The court has considered KBIC's argument that Continental must show that it has not provided its defense as "a voluntary payment made with full knowledge of the facts" that it does not owe such coverage (Gimbel Bros. v Brook Shopping Ctrs. 118 AD2d 532, 535 [2d Dept 1986]), and it rejects this position without discussion. --------

The duty to defend exists whenever "the complaint alleges any facts or grounds which bring the action within the protection purchased" (Seaboard, 64 NY2d at 310 [emphasis supplied]; see Wausau, 145 AD3d at 617 ["the suggestion of a reasonable possibility of coverage" is sufficient]).
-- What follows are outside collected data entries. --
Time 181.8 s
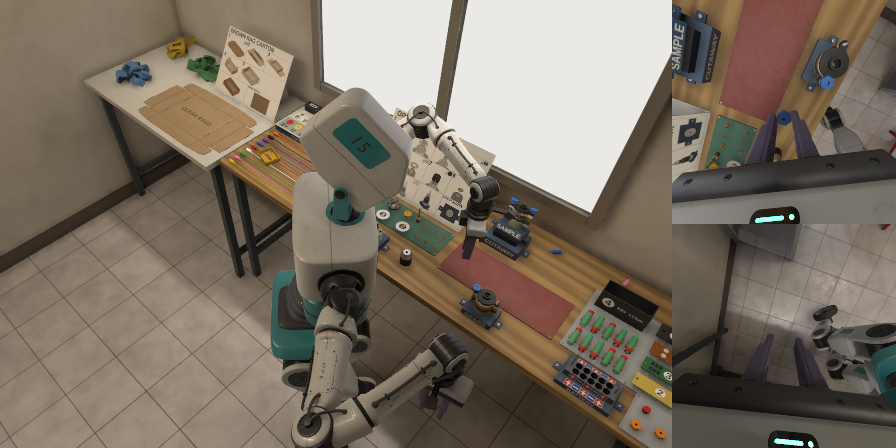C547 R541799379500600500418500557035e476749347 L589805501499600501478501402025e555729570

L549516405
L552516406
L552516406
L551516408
Therefore, and for the reasons above, it is

ORDERED that the motion for summary judgment on the first and second causes of action, for breach of contract and declaratory judgment is granted; and it is further

ADJUDGED and DECLARED ordered that plaintiff's motion for summary judgement is granted, and it is further

ADJUDGED and DECLARED that KBIC has a duty to share in the defense of Value in Abbott Laboratories v Adelphia Supply USA (15-CV-5826 [SDNY]); and it is further

ORDERED that that portion of Continental's action that seeks the recovery of fees for half of its prior costs is severed and the issue of the amount plaintiff may recover against the defendant is set for an inquest on October 2, 2019 at 9:30 a.m. is further Dated: 5-29-2019

ENTER:

/s/ _________

HON. MELISSA A. CRANE, J.S.C.


Summaries of

Cont'l Cas. Co. v. KB Ins. Co.

SUPREME COURT OF THE STATE OF NEW YORK NEW YORK COUNTY - - PART 15
May 29, 2019
2019 N.Y. Slip Op. 31513 (N.Y. Sup. Ct. 2019)
Case details for

Cont'l Cas. Co. v. KB Ins. Co.

Case Details

Full title:CONTINENTAL CASUALTY COMPANY, Plaintiff, v. KB INSURANCE CO., LTD. d/b/a…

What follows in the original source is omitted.